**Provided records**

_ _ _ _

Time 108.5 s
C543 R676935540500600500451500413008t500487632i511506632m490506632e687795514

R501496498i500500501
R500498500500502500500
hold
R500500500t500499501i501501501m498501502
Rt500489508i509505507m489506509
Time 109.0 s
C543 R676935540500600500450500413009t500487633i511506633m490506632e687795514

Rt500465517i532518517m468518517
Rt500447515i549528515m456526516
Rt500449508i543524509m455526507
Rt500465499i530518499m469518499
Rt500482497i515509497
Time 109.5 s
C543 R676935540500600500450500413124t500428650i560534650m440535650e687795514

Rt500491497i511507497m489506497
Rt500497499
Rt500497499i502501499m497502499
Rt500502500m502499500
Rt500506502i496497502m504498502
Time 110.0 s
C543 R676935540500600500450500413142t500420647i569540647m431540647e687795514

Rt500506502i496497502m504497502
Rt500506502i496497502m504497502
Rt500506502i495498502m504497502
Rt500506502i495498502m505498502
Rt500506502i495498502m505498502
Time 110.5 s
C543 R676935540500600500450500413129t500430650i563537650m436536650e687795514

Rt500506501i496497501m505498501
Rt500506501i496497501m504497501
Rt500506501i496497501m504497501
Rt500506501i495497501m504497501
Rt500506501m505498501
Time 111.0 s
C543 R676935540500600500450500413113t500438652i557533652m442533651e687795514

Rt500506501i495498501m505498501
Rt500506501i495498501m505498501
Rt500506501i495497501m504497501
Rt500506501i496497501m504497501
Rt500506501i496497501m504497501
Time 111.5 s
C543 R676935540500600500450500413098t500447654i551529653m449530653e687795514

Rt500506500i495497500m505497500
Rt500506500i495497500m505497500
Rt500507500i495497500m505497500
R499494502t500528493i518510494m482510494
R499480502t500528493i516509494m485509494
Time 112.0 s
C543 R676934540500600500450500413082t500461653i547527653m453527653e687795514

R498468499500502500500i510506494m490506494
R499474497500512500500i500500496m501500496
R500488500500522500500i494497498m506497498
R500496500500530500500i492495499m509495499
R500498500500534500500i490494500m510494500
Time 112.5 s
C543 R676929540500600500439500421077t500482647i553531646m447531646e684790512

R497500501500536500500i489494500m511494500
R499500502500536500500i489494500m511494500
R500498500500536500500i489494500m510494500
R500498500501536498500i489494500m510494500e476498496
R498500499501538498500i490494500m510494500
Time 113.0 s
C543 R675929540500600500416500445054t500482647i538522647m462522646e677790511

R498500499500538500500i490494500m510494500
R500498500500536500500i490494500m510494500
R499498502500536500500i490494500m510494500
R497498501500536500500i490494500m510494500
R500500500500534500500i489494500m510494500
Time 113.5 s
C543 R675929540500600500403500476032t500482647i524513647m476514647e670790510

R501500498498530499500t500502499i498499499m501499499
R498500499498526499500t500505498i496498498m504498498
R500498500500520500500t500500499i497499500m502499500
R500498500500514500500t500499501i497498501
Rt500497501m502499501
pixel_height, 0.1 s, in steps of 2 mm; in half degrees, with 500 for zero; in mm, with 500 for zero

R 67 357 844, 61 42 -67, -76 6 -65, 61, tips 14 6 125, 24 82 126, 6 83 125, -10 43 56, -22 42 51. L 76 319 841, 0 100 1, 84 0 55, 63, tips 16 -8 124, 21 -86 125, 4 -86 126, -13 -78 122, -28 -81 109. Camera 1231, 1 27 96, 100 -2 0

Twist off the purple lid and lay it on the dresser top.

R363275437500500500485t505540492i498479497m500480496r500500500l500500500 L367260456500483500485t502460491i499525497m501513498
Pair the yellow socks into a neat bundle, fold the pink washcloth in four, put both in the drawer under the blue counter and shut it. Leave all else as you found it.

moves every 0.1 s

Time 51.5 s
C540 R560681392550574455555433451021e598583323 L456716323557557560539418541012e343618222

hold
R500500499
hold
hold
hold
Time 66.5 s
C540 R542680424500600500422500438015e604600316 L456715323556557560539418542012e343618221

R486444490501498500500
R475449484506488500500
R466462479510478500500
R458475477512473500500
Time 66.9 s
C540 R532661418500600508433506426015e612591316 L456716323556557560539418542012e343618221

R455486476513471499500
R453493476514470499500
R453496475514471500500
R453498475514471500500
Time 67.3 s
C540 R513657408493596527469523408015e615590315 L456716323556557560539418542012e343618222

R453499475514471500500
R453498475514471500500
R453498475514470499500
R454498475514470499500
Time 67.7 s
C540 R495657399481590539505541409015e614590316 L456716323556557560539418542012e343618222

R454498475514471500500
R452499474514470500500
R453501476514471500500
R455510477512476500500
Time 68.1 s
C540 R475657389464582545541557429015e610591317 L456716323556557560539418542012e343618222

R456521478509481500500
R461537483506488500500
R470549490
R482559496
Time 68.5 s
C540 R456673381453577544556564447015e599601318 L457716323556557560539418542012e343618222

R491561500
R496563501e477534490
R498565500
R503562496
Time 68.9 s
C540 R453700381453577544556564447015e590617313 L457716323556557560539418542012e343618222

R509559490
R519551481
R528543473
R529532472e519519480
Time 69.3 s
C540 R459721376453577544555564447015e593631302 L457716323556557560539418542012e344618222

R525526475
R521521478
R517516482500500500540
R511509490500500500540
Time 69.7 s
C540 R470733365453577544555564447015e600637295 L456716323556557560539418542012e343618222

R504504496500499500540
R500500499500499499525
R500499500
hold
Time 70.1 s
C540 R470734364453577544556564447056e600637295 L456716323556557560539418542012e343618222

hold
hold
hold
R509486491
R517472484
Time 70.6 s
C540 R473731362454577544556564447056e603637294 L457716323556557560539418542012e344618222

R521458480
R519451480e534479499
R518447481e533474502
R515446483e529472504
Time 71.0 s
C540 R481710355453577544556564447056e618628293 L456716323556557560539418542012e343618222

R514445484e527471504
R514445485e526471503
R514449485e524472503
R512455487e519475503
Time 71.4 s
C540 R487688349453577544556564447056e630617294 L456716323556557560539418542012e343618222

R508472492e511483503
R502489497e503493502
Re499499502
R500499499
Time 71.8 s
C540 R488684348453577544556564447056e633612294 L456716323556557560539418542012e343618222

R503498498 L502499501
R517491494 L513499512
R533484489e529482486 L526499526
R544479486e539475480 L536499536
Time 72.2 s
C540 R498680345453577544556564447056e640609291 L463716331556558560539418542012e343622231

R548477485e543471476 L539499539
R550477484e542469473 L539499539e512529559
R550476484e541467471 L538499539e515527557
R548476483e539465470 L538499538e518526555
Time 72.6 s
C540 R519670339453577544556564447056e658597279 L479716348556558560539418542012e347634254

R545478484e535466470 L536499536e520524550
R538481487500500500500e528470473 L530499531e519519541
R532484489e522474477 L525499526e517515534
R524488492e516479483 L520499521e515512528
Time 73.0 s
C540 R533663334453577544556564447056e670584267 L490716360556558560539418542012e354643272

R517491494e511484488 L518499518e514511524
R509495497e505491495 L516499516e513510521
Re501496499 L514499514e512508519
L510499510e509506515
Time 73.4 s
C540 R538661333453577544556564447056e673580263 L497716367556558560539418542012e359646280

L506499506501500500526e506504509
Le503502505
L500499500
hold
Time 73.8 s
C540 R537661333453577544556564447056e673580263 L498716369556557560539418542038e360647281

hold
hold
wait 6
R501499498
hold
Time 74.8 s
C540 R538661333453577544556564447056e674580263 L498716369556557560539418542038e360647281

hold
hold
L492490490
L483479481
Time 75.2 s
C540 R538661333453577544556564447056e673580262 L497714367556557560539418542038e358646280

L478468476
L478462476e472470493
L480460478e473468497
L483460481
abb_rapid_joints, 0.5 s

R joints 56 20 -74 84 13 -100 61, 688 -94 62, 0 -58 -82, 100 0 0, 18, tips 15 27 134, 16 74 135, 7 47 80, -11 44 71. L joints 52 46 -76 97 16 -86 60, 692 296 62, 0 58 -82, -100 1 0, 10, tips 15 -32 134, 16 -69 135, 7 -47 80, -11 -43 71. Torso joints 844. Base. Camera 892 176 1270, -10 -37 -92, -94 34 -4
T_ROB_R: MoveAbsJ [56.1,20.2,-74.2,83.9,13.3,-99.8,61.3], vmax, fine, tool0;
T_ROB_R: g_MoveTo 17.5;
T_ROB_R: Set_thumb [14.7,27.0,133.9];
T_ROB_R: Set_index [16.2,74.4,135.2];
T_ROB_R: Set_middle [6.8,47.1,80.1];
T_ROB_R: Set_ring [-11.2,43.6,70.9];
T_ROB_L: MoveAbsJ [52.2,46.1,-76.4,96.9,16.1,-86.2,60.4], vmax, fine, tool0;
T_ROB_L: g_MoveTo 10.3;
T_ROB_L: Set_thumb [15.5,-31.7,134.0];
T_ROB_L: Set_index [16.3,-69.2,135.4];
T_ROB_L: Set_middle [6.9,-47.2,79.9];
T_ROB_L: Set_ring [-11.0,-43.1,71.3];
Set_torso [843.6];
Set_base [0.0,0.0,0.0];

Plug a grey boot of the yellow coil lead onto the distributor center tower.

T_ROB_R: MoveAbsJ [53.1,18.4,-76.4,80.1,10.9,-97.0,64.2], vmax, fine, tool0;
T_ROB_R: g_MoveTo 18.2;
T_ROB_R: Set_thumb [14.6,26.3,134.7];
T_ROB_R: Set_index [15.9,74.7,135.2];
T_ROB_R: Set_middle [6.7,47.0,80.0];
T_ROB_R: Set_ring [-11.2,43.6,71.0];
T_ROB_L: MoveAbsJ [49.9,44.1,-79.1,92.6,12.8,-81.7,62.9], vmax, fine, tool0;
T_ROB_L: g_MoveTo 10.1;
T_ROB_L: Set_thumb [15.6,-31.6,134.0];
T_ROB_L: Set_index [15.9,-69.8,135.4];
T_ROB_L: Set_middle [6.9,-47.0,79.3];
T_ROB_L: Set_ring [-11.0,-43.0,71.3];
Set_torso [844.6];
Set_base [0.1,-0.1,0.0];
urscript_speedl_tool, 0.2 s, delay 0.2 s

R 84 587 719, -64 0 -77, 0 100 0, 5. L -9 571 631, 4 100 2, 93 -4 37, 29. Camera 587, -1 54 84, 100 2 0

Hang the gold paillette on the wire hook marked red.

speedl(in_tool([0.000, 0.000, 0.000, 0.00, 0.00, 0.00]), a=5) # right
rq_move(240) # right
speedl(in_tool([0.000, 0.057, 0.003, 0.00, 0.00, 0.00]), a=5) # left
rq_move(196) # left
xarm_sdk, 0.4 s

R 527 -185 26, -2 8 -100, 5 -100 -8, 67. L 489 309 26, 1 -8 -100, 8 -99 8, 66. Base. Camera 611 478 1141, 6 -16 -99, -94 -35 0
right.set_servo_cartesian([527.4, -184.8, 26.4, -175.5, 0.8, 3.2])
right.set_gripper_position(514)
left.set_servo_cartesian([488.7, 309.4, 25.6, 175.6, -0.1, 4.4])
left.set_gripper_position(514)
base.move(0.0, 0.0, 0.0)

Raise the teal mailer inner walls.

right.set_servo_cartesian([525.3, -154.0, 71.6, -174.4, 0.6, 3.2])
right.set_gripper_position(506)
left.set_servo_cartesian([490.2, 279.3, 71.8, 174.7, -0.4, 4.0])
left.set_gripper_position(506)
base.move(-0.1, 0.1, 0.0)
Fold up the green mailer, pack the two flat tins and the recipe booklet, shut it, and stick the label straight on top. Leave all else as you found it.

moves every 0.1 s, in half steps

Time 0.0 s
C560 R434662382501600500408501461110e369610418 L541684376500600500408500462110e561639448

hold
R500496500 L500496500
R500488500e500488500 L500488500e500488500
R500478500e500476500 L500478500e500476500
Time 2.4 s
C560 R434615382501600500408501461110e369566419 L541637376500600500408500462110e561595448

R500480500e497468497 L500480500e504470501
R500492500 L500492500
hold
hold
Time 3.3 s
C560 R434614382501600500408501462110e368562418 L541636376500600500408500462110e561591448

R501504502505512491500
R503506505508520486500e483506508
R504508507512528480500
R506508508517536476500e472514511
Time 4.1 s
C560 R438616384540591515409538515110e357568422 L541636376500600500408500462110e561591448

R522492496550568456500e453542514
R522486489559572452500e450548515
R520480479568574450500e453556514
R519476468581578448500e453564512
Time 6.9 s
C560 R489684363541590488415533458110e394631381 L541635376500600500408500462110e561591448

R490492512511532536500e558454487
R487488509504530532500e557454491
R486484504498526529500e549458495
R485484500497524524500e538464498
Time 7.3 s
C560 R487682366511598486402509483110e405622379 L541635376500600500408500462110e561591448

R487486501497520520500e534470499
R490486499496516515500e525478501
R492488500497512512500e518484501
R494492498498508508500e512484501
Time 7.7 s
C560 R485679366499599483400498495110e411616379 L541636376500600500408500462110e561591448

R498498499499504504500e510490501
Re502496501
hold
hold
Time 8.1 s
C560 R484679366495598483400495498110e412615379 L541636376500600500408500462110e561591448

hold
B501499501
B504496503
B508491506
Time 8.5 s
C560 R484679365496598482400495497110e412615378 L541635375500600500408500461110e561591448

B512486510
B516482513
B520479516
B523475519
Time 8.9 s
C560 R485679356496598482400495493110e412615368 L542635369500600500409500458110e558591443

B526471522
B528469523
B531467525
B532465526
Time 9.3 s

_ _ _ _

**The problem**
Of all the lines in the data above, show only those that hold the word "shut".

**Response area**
Pair the yellow socks into a neat bundle, fold the pink washcloth in four, put both in the drawer under the blue counter and shut it. Leave all else as you found it.
Fold up the green mailer, pack the two flat tins and the recipe booklet, shut it, and stick the label straight on top. Leave all else as you found it.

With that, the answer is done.